Алла Михайловна хмурилась и уже не замечала, кажется, ничего за окнами машины.
– Я постаралась ей объяснить, – вдруг сказала она.
– Что именно? – спросил удивленный Корнышев.
– Вы можете мне не поверить, но лично я не держу на вас зла.
Корнышев флегматично пожал плечами, не поверив. Ведьмакина догадалась.
– Не верите, – констатировала она.
– Нет, – честно признался Корнышев.
– Вы хитрили и обманывали, – сказала Ведьмакина. – Вы пришли в наш дом, преследуя какие-то свои цели. Вы нас использовали. Я это понимаю. Но вы спасли мне жизнь.
– Может быть, вы были ему не нужны, – осторожно предположил Корнышев. – Может быть, он пришел за мной.
– Если бы ему были нужны только вы, он не пришел бы в мой дом.
Ей нельзя было отказать в здравомыслии. И если она за это короткое время смогла продраться сквозь свою ненависть к Корнышеву и прийти к таким выводам, честь ей и хвала.
– Спасибо, – сказал Корнышев.
И еще он подумал, что был стопроцентно прав, когда сказал Горецкому, чтобы тот держался подальше от Кати, – нельзя приближаться к тому, кого жизнь еще больно ударит. А Катю вот ударило, потому что за нею тянется шлейф проблематичного прошлого, не столько связанного с ней, сколько с ее отцом, но если они одна семья, то всем им доведется хлебнуть из общего котла несчастья.
– Человек, к которому мы с вами едем, – сказала Ведьмакина, – когда-то работал с моим мужем. Хороший, добрый, сильный. Мой муж, если честно, его недолюбливал.
– За что? – заинтересовался Корнышев, отвлекшись от своих дум.
– Из-за меня, – четко ответила на вопрос Ведьмакина, тем самым исключая любые другие толкования, кроме правильного.
– Ревновал, – понимающе сказал Корнышев.
– Да.

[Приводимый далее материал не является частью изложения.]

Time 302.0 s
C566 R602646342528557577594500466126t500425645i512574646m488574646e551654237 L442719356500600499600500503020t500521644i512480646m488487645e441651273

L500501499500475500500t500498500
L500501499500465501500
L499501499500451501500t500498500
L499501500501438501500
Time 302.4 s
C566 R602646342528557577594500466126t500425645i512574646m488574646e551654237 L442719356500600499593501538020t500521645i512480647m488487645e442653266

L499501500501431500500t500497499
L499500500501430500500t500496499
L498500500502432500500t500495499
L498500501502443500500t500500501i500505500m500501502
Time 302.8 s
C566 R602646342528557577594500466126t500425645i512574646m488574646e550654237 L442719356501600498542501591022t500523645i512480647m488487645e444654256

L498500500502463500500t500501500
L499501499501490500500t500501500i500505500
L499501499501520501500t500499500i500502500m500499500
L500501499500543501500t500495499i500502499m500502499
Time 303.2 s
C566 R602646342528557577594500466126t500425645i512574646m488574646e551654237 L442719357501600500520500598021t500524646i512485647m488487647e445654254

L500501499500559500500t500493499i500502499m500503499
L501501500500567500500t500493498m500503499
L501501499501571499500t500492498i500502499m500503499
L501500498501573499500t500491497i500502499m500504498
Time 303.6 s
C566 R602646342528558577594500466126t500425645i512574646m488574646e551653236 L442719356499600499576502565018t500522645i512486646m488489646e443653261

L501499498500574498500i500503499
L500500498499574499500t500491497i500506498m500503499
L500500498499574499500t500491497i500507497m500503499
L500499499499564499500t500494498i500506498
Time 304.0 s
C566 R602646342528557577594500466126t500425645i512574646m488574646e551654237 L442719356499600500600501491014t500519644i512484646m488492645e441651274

Без всякого повода. Хорошие отношения с мужчиной… Дружеские отношения… Вряд ли это повод для ревности…
У нее уже была семья. Ведьмакин. И общие с Ведьмакиным дети. У нее уже было прошлое, как выразилась Лена. И не каждый решится это прошлое забыть и все начать сначала. Сначала можно только с той вот… которая родственница друга Горецкого… Как же ее звали?
– Мой муж ревнивый был человек, – сказала Ведьмакина. – Ой, это я про него плохое говорю, получается? – всполошилась она и посмотрела на Корнышева.
О покойниках только хорошее либо совсем ничего. Но какой же Ведьмакин покойник?
– Нет, ничего плохого я не вижу, – спокойно сказал Корнышев.
Получилось убедительно.
– Ну, в общем, я ведь без осуждения. Я вам к чему все это рассказываю? Не хочу, чтобы это как-то на том человеке отразилось. Из-за меня. Я, получается, его подставила.